Data structures in R: vectors

A vector contains one or more elements of the same data type

  • Our age_yrs object was a vector of three elements, all numeric data type.
  • Create a vector using the c() function (“combine”):
age_yrs = c(5, 3, 7)

Data structures in R: vectors

Each vector can contain only one data type/class.
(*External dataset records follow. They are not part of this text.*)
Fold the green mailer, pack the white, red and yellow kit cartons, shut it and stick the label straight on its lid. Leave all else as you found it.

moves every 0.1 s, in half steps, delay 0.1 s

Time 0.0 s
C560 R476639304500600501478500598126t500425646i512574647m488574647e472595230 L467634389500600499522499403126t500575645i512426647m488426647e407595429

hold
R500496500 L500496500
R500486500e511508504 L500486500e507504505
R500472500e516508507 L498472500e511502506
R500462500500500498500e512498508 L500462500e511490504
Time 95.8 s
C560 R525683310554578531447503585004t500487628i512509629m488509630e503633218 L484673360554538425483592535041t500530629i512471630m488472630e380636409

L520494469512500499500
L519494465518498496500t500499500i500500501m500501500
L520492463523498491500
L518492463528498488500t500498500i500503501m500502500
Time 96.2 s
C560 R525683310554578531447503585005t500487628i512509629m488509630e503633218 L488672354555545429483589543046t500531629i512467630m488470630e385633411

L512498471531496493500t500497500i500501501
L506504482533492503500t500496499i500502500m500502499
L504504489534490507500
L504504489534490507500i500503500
If you try to combine classes, R will “coerce” the other elements to the least restrictive class: logical –> integer –> numeric –> character

chr_vec <- c("hello", "goodbye", "see you later"); class(chr_vec)
[1] "character"
numeric_vec <- c(5, 1.3, 10); class(numeric_vec)
[1] "numeric"
logical_vec <- c(TRUE, FALSE, TRUE); class(logical_vec)
[1] "logical"
### use c() to combine different types; what's the result?
combined_vec <- c(TRUE, 3.14, "puppies!"); class(combined_vec)
[1] "character"
combined_vec ### look, all elements are character (in quotes)
[1] "TRUE"     "3.14"     "puppies!"

Data structures in R: vectors

You can set or retrieve a value of an element in a vector using that element’s “index” or position.

A set of single square brackets [...] is used to select an element or set of elements for vectors.

numeric_vec <- c(5, 1.3, 10, 2.8, 17, -1)

numeric_vec[2]          ### retrieve the second element
[1] 1.3
numeric_vec[3:5]        ### retrieve the third through fifth element
[1] 10.0  2.8 17.0
numeric_vec[c(1, 3, 6)] ### use a vector to retrieve elements
[1]  5 10 -1
numeric_vec[2] <- 3.14  ### set the value of the second element
numeric_vec             ### element 2 has been changed
[1]  5.00  3.14 10.00  2.80 17.00 -1.00

Data structures in R: matrix and array

Matrices and arrays are like vectors, but two-dimensional and N-dimensional, respectively.

  • A vector has only one dimension (length)
  • A matrix has two dimensions (rows/columns).
  • An array has more than two dimensions (e.g., a cube, but can also contain as many dimensions as you need)

Like a vector, all elements of a matrix or array must be of the same type.

Tip

Matrices and arrays are useful for mathematical purposes, e.g., linear algebra, but not as commonly used for data science purposes.

Data structures in R: lists

A list contains one or more elements, but unlike a vector, each element can be a different type.

We can create a list using the list() function.

### a list containing three numeric elements:
list_of_nums <- list(5, 3.14, -999)

### a list containing elements of different types
list_of_stuff <- list(5, 7:10, c("puppies", "kittens"), c(TRUE, FALSE))
list_of_stuff[[2]]
[1]  7  8  9 10

Data structures in R: lists

Like a vector, you can set or retrieve a value of an element in a list using that element’s “index” or position.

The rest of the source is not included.